The 14% coding time figure is one of those stats that sounds surprising until you actually track your own time. When I started building a coding agent with persistent state, I realized how some days are spent with minimal actual typing, most of it is design, reading code, debugging, problem solving, and context-switching.
But I'd push back on one thing the article implies that AI is automatically a productivity win. It's not. Some days I've shipped two months of work in a few days with AI. Other days, like today, I've burned a whole day and gotten almost nothing done because the proper research was not done by me or multiple agents.
The bottleneck for AI can be the human understanding of how to optimally use the tool. While the bottleneck for the human can be not maximizing multiple agents, or the input the user enters, then the retention of the output. If the user's input is lost, the output falters. If the user doesn't understand what the AI output is, there is going to be a problem eventually.
The article touches on adoption barriers (Myth 7), but it doesn't really get into the ego piece. There's still a wave of experienced devs who either refuse to adopt AI, or use it quietly and don't share what they're doing. That slows the whole team's learning curve. At this point, I think it's pretty much understood that you should be using AI as a dev — not to replace your skills, but to accelerate them. That means still learning new languages, still writing code, still troubleshooting. The tools change, but the craft doesn't.
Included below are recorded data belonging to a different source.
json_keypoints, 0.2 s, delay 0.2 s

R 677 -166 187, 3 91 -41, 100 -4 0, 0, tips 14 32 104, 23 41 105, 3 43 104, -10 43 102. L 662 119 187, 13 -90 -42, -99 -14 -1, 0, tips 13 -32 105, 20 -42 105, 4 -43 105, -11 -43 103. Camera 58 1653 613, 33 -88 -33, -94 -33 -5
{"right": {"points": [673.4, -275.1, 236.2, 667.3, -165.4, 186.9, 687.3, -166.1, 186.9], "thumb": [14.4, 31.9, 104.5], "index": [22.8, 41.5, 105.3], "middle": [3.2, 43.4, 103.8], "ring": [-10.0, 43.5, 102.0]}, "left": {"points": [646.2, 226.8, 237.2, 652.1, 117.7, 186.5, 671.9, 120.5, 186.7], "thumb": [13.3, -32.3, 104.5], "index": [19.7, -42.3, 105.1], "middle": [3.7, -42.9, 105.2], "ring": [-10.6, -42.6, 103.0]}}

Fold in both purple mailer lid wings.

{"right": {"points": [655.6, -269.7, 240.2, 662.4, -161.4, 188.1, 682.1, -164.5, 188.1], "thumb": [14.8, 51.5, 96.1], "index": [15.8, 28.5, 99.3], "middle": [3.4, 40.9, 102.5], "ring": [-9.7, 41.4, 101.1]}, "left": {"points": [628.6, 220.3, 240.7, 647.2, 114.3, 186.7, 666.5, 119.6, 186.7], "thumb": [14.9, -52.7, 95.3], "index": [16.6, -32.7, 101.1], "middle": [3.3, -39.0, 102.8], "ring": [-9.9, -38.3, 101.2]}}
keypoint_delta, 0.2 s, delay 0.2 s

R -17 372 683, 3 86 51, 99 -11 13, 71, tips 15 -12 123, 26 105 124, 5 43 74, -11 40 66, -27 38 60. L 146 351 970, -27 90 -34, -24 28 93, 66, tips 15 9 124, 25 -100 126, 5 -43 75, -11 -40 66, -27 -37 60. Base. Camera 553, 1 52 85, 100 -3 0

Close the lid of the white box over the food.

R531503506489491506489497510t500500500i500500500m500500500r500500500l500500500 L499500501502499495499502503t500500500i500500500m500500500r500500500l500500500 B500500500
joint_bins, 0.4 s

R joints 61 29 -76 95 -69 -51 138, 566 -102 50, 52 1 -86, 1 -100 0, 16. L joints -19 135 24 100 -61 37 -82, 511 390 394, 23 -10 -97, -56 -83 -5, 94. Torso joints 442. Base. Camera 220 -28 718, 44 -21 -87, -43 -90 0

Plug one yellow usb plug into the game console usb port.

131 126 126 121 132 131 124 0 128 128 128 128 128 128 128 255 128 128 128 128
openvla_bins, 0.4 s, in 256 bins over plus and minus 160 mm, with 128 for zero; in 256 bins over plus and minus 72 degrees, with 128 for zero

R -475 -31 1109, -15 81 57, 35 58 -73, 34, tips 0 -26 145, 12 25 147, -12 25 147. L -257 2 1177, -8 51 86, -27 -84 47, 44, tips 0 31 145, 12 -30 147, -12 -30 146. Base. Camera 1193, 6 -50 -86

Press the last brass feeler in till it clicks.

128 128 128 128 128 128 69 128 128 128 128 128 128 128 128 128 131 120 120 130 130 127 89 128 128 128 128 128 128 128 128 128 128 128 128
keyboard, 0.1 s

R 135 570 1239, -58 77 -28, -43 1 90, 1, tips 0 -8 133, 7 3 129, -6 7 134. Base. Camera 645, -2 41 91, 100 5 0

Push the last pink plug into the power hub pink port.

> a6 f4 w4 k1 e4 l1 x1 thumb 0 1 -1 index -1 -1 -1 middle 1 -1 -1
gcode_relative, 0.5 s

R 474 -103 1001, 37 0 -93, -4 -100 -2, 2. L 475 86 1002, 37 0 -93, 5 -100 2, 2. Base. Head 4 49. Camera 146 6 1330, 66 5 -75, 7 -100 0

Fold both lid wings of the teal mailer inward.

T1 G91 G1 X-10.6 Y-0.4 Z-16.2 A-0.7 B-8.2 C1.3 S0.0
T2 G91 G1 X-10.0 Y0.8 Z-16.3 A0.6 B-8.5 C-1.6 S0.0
I think the article is right that the real leverage is organizational, not individual. The teams that succeed with AI aren't the ones giving everyone a license — they're the ones rethinking how they review, test, and maintain code.
What I'm still uncertain about is how to measure whether AI is actually making systems better, not just faster. Lines of code is clearly a bad metric, but I haven't seen a good alternative yet. What metrics are people actually using that feel meaningful?